Menurut laman resmi Kementerian Keuangan, uang yang sudah diredenominasi jumlah angkanya akan mengecil, namun nilainya tetap sama. Misalnya redenominasi uang Rp 10.000, setelah dilakukan redenominasi, maka tiga angka di belakang akan hilang, penulisannya berubah menjadi Rp 10 saja. Namun nilai uang masih sama dengan sepuluh ribu rupiah.
"Jika kita biasanya membeli susu seharga Rp 10.000 per kaleng, setelah redenominasi rupiah, maka harga susu tersebut berubah Rp 10 per kaleng," tulis keterangan tersebut.
Redenominasi rupiah bertujuan untuk menyederhanakan pecahan uang agar lebih efisien dan nyaman dalam transaksi serta efektif dalam pencatatan pembukuan keuangan.
Kepala Ekonom Bank Permata Josua Pardede mengatakan redenominasi diartikan sebagai penyederhanaan jumlah digit pada denominasi rupiah tanpa mengurangi daya beli, harga atau nilai tukar rupiah terhadap harga barang dan/atau jasa. Artinya redenominasi sangat berbeda dengan sanering yang merupakan pemotongan nilai uang yang selanjutnya dapat menyebabkan penurunan daya beli uang terhadap barang dan jasa.

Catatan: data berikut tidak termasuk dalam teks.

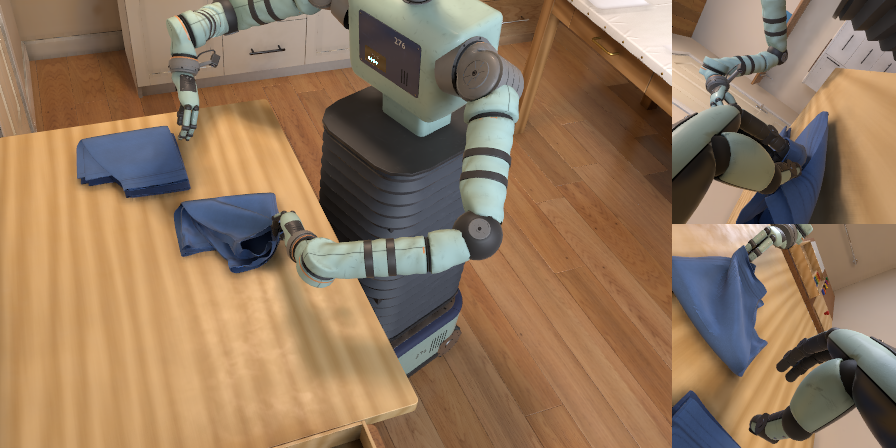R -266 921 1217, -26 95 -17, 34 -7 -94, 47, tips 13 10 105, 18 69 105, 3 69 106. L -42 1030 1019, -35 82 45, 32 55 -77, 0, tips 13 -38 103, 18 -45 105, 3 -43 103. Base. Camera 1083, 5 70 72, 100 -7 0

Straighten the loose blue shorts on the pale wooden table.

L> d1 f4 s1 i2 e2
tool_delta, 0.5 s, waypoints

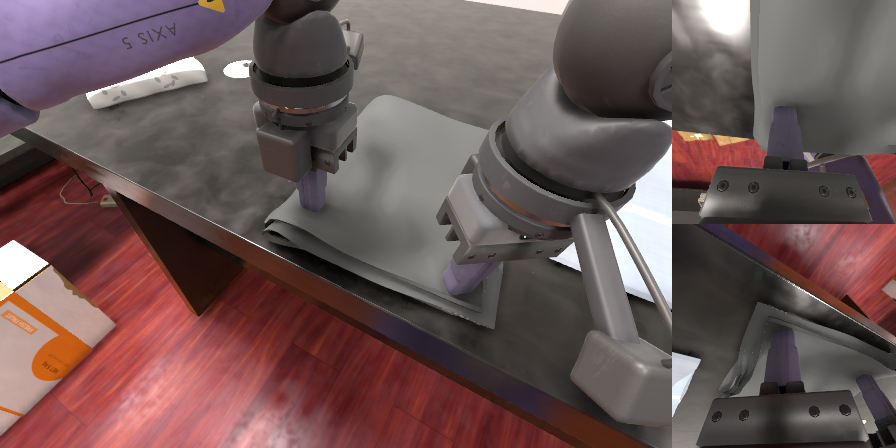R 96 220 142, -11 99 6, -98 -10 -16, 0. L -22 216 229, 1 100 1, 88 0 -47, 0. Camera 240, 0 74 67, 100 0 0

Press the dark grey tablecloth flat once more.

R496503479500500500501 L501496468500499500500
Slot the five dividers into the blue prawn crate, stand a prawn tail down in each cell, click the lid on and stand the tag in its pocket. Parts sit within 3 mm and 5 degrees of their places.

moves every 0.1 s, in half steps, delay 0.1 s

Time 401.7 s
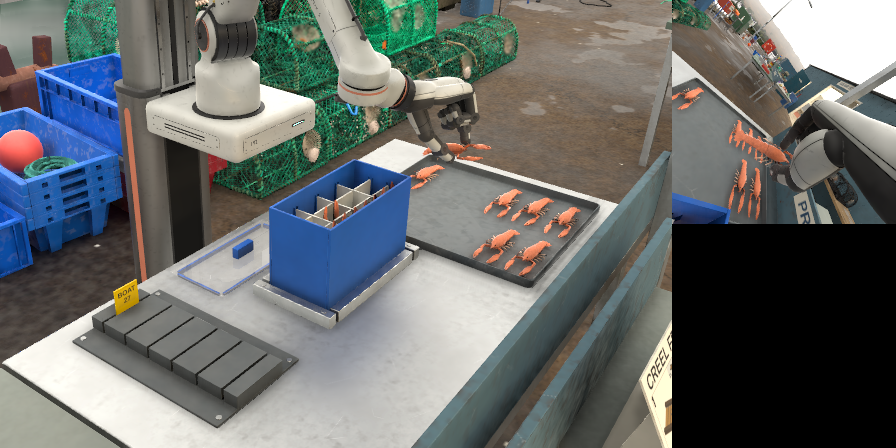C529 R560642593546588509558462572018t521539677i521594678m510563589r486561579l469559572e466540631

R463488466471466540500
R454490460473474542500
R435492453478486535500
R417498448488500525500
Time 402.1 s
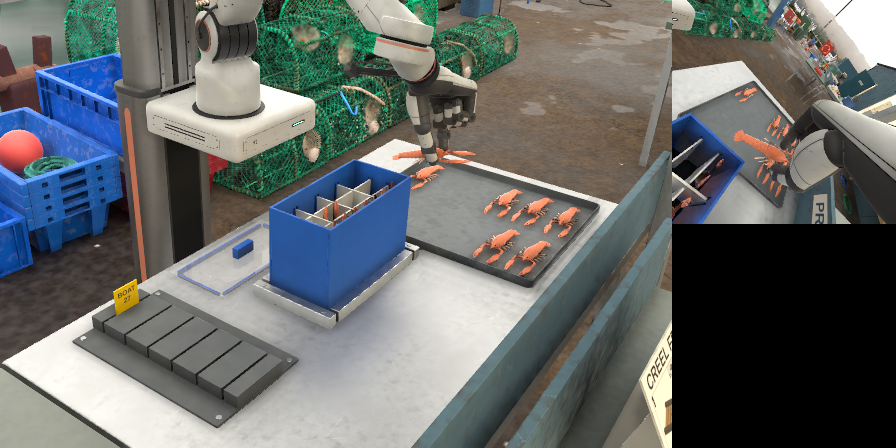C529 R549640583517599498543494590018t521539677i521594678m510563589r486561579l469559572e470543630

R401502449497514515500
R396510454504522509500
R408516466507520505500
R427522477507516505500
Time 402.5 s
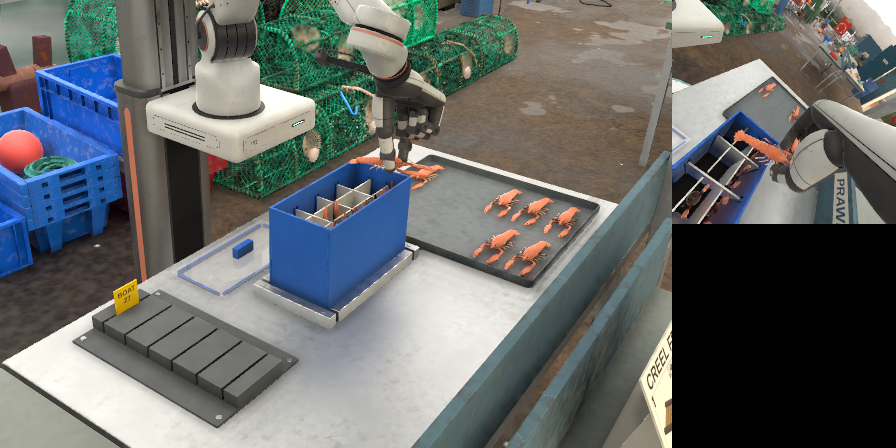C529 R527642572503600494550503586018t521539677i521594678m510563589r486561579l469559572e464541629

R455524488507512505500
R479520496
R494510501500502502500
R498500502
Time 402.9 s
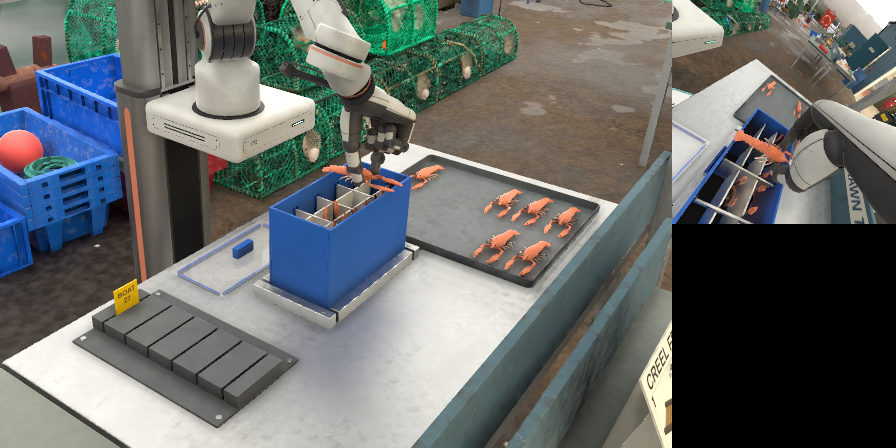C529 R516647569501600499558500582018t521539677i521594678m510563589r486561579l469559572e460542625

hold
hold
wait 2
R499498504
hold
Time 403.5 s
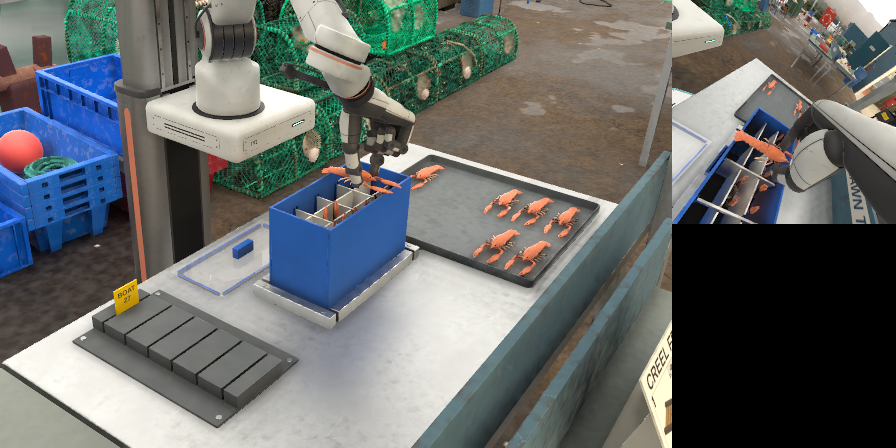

Josua menilai, redenominasi rupiah memiliki dampak yang positif terhadap ekonomi Indonesia yakni mendorong perekonomian menjadi lebih ringkas dan efisien karena transaksi keuangan tidak lagi melibatkan penulisan nominal besar. Selain itu, redenominasi juga akan berdampak pada aspek sosial yakni meningkatkan kedaulatan moneter dan mengontrol pemakaian mata uang asing.
"Yang krusial dalam redenominasi adalah masa transisi yang meliputi persiapan, peralihan serta penggunaan penuh denominasi baru serta sosialisasi pada masyarakat, pelaku usaha dan termasuk regulator," kata Josua.
Menurut Josua terdapat dua kondisi stabilitas utama yang mendukung penerapan redenominasi. Pertama, stabilitas makro ekonomi yang terjaga ditandai dengan tingkat inflasi relatif terkendali, dan peningkatan pertumbuhan ekonomi yang didukung berbagai implementasi kebijakan fiskal dan moneter. Serta tren cadangan devisa yang cenderung meningkat.
Selain edukasi dan sosialisasi yang intensif, kata Josua, keberhasilan dari redenominasi juga dipengaruhi oleh dukungan dari seluruh pihak antara lain pemerintah, DPR dan pelaku bisnis dan masyarakat.
"Lebih dari itu, yang terpenting lagi dalam menyukseskan redenominasi adalah komunikasi dan sosialisasi pada masyarakat luas sehingga tidak ada konsep yang keliru dari redenominasi, sosialisasi pengadaan dan distribusi uang, serta penegakan hukum dan juga support teknologi informasi dan akuntansi," ujarnya.